沒有空余時間會面,顧塵只好在門口等,等了3個小時后,他終于被請進了晚宴會場,整個晚宴規格很高,賓客們穿著晚禮服舉著酒杯交談,他一路過去引來大家的打量,從醫院出來他的西服有些褶皺,因為嚴重的過敏,臉上遍布紅斑,他只能帶上口罩,這很不禮貌。

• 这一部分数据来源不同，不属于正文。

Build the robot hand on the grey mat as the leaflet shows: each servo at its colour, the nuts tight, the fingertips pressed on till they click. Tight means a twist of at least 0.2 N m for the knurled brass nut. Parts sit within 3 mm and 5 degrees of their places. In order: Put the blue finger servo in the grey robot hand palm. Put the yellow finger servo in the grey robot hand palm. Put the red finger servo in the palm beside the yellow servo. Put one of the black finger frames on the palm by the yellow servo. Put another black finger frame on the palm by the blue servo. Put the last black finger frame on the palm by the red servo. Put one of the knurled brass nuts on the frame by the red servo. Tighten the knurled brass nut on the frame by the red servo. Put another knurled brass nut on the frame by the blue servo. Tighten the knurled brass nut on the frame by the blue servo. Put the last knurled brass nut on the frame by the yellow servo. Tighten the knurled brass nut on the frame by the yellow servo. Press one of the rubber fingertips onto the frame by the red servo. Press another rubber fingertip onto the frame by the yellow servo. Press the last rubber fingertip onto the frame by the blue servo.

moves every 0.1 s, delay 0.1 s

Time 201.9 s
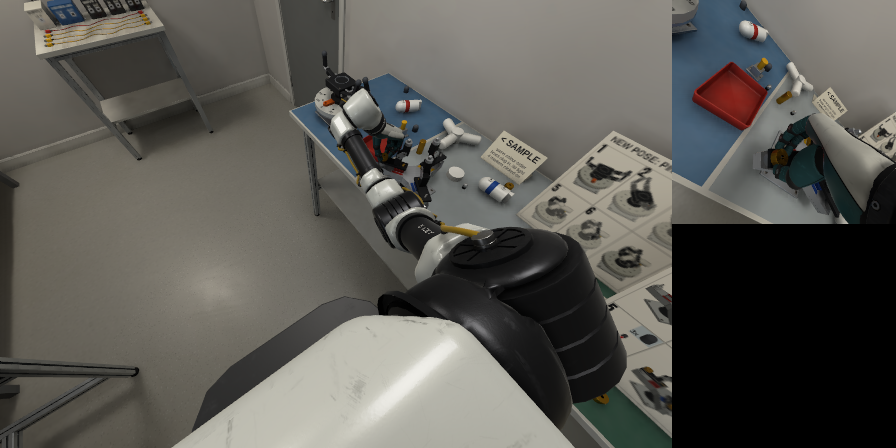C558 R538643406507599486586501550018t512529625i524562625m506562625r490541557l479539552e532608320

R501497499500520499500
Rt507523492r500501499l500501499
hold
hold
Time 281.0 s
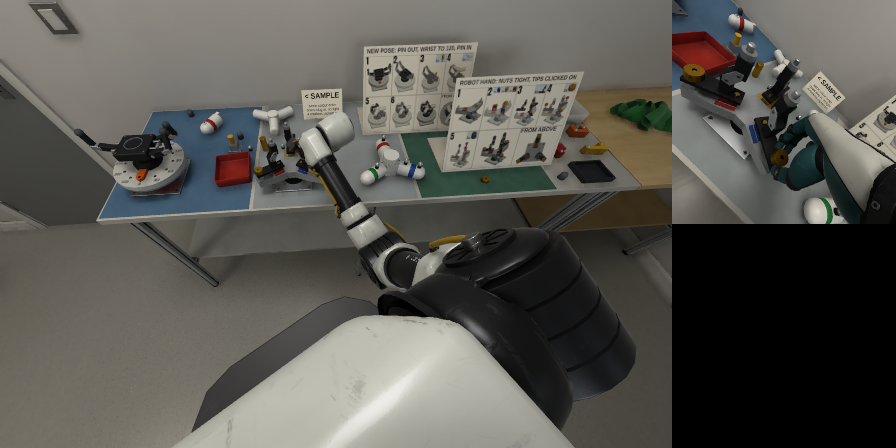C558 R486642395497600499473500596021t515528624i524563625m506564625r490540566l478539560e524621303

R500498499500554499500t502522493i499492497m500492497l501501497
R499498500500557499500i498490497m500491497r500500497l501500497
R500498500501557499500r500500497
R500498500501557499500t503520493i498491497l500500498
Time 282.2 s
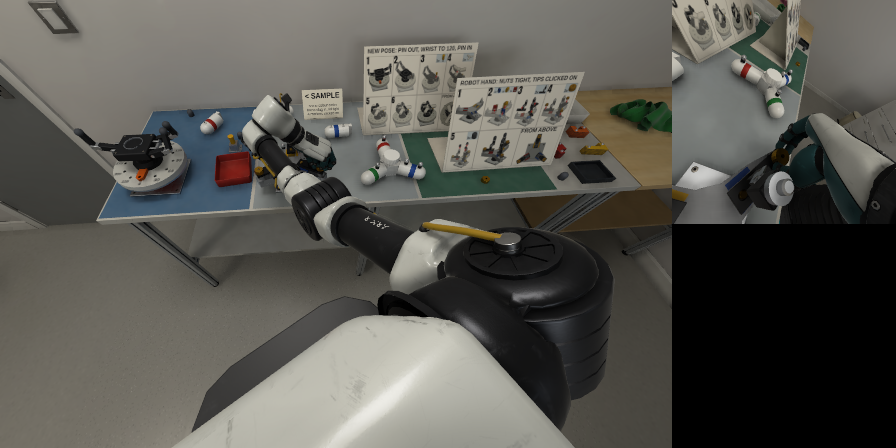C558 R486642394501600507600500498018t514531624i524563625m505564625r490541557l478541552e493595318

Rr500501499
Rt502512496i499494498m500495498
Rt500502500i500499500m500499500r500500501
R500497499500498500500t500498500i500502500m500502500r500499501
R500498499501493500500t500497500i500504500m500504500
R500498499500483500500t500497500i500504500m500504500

跟著秘書走上二樓臺階,一眼就看到人群中心的蔣燁,他190的身高很突出,一半的德國血統讓他看起來充滿侵略性,過于英俊的外表,散發著高貴和不容靠近,他正低頭聽一位老先生講話,沒有過多的表情,顧塵看著他,心里暗暗緊張,斟酌著該怎么解釋并請求原諒。
蔣燁點頭和老先生示意,隨后看了過來,眼神沒有任何溫度,轉身走向身后的包廂,秘書帶著顧塵跟上去,推開門伸手示意顧塵進去,關上了門。

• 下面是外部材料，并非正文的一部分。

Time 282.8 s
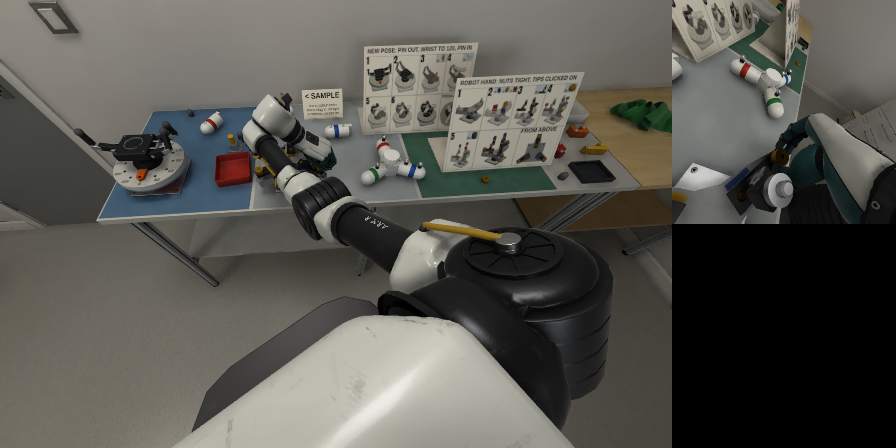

包廂的隔音效果很好,門一關,整個包廂安靜的好像空氣都禁止流動了,顧塵身體僵硬的向前走了兩步,面向沙發上的蔣燁彎腰90度鞠躬,說了聲:“非常抱歉”,沒有得到回復,他一首彎著腰只能輕輕抬頭看向蔣燁,一時不知該說些什么,蔣燁轉著手上的酒杯盯著他,一聲輕笑,低沉的開口:“怎么,酒醒了?”

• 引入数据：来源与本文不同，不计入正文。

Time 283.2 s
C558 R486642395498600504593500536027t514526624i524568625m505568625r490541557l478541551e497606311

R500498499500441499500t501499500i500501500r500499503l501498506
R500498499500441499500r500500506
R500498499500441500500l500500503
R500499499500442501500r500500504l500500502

顧塵身體一僵,認真道:“不是,沒有喝酒,是酒精過敏,我,抱歉,是我的問題,我對酒精過敏,一點都會引起昏迷和休克,因為不方便讓外人知道,所以秘書以為我喝酒過量才會暈倒。”
蔣燁轉了轉酒杯:“所以,你認為我會信。”
顧塵眼神執著的望著他,像每次望著夜晚的月亮,一點點冷下來,沒有回答,然后低下頭,很深的嘆了口氣。